Headshot damage bonus. (Fallout 4)
So I could not google a specific answer to the question: what bonus to damage goes with a headshot? The "best" answer I could find sounds like "the damage is definitely higher!" )Can anyone know the specific percentage?
choa has
no answer because this is not a battlefield where you can take out with one shot, plus the difficulty of the game and the level of enemies also affects
Boss_Timurchik the
difficulty of the game and the level of enemies affects the final damage. The base is still calculated in a fixed way.
Start a new game. Find a human enemy. Come at close range. Turn on the watts. See how much damage a shot to each part of the body will do. For example, robots need to shoot at the limbs, damage x2 at the legs, in comparison with the head. If so, measure with a ruler how much damage to the body and how much damage to the head.
George Dark
Identity sometimes occurs, although in theory there should be no floating damage in Folach. I can say for sure that the headshot can depend on some opponents. For example, robots (as already said above) generally care about headshots, and the bogger sometimes shoots one-shot from a headshot right away, while shooting at his shell hardly takes anything away.
I'm more interested in how things are with the Humans. Raiders there, ghouls, that's all)
I think there is no headshot bonus, but just the protection is different in different parts of the body, so the damage done is different.
choa wrote:
and the bogger sometimes shoots a one-shot from a shot to the head.

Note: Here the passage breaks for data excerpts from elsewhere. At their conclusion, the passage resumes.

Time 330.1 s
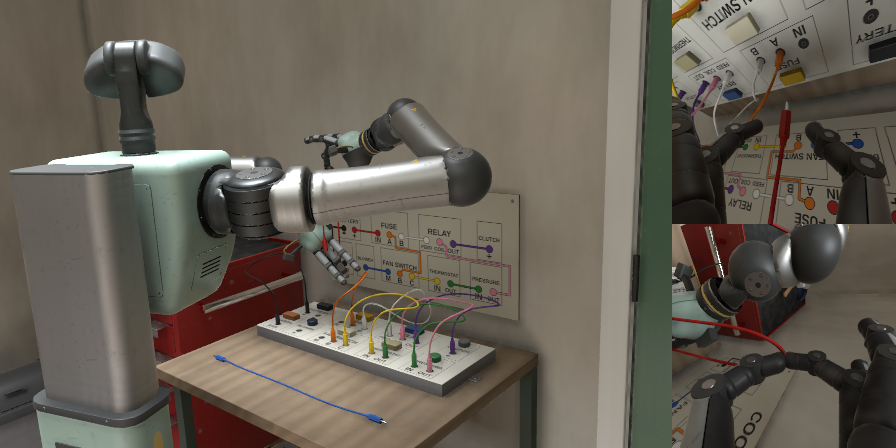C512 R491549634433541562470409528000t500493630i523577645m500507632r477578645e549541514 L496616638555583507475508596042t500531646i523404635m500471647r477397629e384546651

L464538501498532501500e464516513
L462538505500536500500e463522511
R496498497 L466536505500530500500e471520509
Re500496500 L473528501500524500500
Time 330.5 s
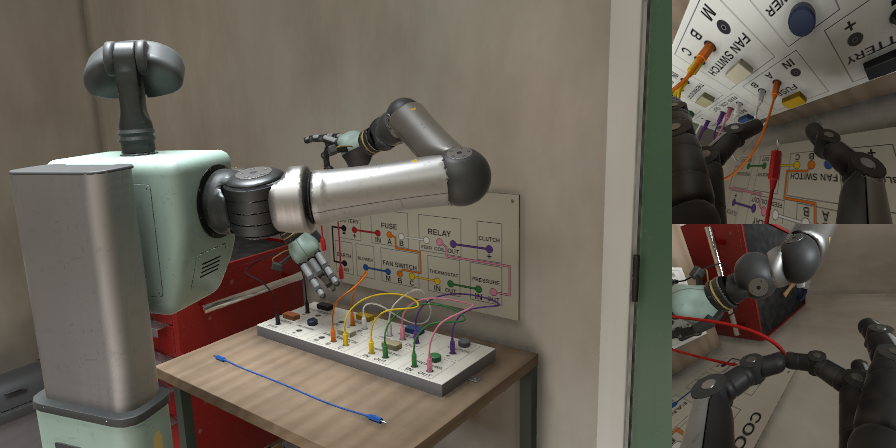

There is not necessarily in the "head" - the main thing is not in the shell, the "belly" will do the same. And the carapace - yes, it gives better protection to the SB.
In general, IMHO - in terms of net damage (that is, how much HP is removed) - no difference. BUT - "collateral" damage is triggered, ie: you shoot in the hand - the enemy can drop the barrel, in the leg - "limp" and slow down, and the head - "stun" (short-term) and, it seems, a decrease in accuracy (to death / treatment). The impression of more damage to the head arose, most likely, precisely because such a "damaged head" enemy is much less dangerous and easier to finish off.
Zefos wrote: it's just that the protection is different in different parts of the body, that's the different damage done.
In general, most likely. But again - "there is an opinion" (see http://fallout.wikia.com/wiki/Damage_Resistance) that "regardless of where you hit an enemy / are hit by an enemy, the total damage resistance of all currently equipped pieces of armor is used for the formula "(ie - the formulas use the total armor resistance, without distribution" by points "). How true is this - hz.